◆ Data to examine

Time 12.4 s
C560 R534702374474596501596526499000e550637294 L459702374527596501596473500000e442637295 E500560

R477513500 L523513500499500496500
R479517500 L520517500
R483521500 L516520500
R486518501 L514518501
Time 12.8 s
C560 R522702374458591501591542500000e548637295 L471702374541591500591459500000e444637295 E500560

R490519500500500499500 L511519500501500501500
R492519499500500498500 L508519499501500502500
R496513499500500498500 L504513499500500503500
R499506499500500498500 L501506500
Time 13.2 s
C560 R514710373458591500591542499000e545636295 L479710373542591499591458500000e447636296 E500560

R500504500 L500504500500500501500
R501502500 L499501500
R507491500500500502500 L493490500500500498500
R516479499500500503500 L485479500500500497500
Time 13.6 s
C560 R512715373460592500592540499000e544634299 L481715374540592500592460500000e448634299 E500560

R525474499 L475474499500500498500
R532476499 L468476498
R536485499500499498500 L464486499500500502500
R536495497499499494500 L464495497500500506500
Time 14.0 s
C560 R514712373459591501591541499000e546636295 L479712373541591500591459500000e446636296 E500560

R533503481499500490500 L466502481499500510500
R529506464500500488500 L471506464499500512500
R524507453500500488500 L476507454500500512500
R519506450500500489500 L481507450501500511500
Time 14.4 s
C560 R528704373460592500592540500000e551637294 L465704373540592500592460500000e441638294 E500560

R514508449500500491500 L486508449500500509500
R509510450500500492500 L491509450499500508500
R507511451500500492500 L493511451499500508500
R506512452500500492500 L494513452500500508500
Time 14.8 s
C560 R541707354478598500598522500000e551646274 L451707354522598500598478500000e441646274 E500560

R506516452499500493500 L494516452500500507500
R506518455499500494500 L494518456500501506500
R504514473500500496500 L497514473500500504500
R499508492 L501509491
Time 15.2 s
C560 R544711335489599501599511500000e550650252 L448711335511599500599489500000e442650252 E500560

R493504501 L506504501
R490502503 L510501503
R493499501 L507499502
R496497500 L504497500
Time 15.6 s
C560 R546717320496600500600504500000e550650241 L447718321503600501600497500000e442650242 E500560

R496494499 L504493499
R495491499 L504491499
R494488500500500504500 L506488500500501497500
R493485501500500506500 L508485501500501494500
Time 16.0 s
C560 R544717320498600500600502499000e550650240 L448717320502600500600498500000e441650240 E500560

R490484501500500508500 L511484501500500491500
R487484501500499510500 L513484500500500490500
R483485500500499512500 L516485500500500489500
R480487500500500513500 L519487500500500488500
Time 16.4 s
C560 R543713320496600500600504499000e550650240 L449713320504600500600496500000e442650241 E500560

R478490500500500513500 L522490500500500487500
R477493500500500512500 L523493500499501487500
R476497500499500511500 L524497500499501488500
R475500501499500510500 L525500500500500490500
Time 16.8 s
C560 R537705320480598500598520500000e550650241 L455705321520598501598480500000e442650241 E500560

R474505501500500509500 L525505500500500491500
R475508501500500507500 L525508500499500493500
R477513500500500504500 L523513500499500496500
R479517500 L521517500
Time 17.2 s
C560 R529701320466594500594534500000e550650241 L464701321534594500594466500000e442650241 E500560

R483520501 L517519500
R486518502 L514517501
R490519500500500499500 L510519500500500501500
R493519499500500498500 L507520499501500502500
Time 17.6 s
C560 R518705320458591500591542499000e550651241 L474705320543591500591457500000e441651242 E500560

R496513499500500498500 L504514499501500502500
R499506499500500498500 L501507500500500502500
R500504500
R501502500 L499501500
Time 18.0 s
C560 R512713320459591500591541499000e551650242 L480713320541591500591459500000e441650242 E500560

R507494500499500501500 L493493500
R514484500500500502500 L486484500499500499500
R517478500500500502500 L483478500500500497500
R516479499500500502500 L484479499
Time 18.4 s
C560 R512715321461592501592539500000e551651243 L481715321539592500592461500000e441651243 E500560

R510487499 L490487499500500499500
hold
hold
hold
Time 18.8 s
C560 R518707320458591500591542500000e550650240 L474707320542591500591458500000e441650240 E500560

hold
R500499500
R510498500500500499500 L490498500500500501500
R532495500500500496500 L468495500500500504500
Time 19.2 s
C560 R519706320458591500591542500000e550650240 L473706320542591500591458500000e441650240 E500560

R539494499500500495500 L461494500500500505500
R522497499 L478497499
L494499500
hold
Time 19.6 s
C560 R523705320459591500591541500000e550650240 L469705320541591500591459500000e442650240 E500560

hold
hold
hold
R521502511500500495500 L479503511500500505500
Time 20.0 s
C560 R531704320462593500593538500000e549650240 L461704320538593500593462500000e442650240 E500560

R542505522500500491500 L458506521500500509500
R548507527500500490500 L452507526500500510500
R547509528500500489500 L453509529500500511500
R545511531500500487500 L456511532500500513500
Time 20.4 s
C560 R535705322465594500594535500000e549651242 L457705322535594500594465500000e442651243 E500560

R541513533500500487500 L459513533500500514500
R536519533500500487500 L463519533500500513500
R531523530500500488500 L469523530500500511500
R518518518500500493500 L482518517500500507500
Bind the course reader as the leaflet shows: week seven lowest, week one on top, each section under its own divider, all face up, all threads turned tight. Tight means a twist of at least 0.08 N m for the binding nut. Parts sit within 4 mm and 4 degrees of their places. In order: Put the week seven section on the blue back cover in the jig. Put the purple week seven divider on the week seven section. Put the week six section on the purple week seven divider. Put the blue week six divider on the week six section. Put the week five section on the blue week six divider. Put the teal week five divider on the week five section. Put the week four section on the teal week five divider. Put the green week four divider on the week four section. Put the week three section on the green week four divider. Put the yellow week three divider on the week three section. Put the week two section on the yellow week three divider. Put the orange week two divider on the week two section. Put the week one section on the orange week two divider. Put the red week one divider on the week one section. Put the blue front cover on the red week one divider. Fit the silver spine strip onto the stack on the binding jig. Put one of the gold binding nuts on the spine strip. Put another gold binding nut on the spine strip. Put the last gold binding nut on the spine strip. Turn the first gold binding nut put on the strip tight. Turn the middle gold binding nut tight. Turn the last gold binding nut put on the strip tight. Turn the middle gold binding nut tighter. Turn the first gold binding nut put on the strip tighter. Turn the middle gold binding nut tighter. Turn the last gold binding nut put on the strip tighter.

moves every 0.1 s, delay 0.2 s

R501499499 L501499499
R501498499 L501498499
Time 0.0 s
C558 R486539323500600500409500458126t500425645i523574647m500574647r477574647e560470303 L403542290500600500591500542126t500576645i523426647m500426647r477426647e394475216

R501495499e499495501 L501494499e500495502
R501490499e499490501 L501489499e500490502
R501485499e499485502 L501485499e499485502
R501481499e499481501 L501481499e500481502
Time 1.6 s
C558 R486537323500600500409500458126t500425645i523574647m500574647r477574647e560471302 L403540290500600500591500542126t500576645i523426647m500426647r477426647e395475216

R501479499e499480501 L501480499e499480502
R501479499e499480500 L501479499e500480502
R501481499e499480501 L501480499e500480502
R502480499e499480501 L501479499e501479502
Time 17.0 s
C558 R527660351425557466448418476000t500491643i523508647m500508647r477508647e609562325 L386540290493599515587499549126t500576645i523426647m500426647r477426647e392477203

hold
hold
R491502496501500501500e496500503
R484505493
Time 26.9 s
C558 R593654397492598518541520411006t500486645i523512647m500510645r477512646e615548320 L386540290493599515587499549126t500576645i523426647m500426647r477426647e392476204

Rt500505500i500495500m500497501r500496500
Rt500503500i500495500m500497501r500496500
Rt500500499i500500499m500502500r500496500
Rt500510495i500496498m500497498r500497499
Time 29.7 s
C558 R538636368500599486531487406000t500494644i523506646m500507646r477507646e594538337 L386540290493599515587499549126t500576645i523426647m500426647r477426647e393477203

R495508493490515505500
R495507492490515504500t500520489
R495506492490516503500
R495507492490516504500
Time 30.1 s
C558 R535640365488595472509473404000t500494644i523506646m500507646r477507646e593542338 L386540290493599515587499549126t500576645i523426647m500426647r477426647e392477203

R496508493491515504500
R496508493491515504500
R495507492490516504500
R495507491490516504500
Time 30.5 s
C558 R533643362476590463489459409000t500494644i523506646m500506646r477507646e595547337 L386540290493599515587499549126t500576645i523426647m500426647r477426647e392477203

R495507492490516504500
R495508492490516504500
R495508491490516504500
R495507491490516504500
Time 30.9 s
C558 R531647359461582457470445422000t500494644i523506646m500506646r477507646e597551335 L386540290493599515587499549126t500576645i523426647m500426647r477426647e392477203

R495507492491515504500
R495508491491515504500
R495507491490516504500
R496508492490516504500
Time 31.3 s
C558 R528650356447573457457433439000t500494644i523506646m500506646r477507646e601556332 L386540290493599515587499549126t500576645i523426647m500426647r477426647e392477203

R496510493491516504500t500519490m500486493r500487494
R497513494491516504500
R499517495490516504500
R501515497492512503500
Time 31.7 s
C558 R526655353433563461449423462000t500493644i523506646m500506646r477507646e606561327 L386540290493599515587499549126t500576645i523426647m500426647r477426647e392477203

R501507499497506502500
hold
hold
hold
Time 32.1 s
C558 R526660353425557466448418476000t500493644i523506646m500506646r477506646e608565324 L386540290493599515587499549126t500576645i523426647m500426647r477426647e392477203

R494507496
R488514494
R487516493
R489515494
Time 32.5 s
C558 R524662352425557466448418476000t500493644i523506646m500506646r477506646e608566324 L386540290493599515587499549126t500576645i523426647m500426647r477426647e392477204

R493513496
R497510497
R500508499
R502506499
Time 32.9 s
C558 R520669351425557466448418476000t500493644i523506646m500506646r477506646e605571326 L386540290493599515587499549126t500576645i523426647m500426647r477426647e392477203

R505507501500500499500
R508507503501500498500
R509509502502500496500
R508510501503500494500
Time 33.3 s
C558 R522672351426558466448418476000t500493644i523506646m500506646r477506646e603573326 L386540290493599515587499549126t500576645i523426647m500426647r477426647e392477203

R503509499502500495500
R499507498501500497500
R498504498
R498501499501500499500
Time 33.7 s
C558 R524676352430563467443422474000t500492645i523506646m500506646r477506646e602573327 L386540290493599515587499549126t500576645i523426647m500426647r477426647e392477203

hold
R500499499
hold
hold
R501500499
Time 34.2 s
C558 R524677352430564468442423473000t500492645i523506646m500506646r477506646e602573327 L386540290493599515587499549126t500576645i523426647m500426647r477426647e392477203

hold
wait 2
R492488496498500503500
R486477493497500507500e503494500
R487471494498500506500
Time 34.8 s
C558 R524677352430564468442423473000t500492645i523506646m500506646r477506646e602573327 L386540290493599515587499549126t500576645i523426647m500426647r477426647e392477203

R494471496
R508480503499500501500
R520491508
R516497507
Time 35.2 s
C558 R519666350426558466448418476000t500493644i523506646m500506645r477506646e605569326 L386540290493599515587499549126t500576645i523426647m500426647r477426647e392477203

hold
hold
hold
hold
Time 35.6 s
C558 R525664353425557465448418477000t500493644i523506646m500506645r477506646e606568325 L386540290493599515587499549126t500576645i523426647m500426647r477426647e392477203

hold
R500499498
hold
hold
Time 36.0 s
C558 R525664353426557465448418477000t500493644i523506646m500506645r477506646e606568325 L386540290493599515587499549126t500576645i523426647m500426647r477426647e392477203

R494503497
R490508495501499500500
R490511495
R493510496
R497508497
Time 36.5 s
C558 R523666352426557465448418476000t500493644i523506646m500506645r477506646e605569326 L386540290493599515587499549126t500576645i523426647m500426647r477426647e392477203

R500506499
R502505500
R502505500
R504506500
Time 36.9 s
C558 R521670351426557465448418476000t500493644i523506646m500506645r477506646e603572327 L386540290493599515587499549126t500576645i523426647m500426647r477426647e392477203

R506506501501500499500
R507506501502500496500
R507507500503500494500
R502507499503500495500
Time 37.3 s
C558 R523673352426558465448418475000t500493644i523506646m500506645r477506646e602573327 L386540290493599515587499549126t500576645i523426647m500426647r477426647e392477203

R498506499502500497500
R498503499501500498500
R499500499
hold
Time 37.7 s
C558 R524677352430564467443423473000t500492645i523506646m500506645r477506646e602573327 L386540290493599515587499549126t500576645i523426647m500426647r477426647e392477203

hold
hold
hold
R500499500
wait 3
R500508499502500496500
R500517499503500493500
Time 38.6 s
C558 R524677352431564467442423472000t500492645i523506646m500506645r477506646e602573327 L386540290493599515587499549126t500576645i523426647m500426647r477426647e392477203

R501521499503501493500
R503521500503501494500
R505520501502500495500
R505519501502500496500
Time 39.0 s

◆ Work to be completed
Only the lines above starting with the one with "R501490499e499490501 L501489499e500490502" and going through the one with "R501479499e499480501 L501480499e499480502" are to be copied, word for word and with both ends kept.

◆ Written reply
R501490499e499490501 L501489499e500490502
R501485499e499485502 L501485499e499485502
R501481499e499481501 L501481499e500481502
Time 1.6 s
C558 R486537323500600500409500458126t500425645i523574647m500574647r477574647e560471302 L403540290500600500591500542126t500576645i523426647m500426647r477426647e395475216

R501479499e499480501 L501480499e499480502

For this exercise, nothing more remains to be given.